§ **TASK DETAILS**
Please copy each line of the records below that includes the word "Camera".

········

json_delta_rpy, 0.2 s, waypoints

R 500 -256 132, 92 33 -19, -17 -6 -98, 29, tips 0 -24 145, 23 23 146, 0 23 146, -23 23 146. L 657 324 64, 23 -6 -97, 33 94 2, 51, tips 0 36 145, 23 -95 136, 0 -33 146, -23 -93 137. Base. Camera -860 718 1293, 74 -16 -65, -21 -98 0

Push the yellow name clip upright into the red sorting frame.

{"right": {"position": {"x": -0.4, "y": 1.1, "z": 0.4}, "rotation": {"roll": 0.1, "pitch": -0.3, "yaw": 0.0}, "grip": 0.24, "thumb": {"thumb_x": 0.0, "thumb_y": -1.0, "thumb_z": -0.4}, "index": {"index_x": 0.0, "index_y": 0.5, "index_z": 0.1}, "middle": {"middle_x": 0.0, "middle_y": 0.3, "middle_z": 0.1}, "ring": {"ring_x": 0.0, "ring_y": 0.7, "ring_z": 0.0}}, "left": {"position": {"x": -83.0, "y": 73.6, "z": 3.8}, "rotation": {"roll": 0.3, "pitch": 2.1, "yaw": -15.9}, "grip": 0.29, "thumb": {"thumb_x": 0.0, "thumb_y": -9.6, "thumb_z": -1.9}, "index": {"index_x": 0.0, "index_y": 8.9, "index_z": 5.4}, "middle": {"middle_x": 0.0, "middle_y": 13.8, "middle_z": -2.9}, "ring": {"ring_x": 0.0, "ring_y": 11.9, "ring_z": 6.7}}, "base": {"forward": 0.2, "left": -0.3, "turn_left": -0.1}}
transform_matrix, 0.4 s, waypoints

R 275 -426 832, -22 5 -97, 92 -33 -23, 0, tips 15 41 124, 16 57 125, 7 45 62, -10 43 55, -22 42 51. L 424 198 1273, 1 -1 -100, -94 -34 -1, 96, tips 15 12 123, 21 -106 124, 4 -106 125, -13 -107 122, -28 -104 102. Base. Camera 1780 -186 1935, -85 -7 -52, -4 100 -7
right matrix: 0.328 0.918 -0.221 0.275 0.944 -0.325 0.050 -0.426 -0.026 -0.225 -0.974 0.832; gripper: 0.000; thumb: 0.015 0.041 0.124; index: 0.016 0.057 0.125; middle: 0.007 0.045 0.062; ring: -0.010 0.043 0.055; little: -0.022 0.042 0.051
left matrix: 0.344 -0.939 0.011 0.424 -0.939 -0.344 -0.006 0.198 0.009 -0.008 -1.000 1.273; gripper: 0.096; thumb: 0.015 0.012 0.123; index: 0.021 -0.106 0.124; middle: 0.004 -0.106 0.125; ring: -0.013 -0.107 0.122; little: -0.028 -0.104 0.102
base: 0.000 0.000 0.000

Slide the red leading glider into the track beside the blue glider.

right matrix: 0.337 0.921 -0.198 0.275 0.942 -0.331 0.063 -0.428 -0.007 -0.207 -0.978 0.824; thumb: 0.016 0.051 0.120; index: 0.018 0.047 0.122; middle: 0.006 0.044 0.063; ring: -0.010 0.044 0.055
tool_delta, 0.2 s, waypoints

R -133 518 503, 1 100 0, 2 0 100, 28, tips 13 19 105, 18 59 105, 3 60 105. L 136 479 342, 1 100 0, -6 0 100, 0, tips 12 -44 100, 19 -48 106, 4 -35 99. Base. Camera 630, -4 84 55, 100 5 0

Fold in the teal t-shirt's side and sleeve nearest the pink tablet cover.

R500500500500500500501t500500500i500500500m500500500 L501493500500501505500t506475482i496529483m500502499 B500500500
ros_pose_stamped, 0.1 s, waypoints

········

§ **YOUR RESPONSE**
R 500 -256 132, 92 33 -19, -17 -6 -98, 29, tips 0 -24 145, 23 23 146, 0 23 146, -23 23 146. L 657 324 64, 23 -6 -97, 33 94 2, 51, tips 0 36 145, 23 -95 136, 0 -33 146, -23 -93 137. Base. Camera -860 718 1293, 74 -16 -65, -21 -98 0
R 275 -426 832, -22 5 -97, 92 -33 -23, 0, tips 15 41 124, 16 57 125, 7 45 62, -10 43 55, -22 42 51. L 424 198 1273, 1 -1 -100, -94 -34 -1, 96, tips 15 12 123, 21 -106 124, 4 -106 125, -13 -107 122, -28 -104 102. Base. Camera 1780 -186 1935, -85 -7 -52, -4 100 -7
R -133 518 503, 1 100 0, 2 0 100, 28, tips 13 19 105, 18 59 105, 3 60 105. L 136 479 342, 1 100 0, -6 0 100, 0, tips 12 -44 100, 19 -48 106, 4 -35 99. Base. Camera 630, -4 84 55, 100 5 0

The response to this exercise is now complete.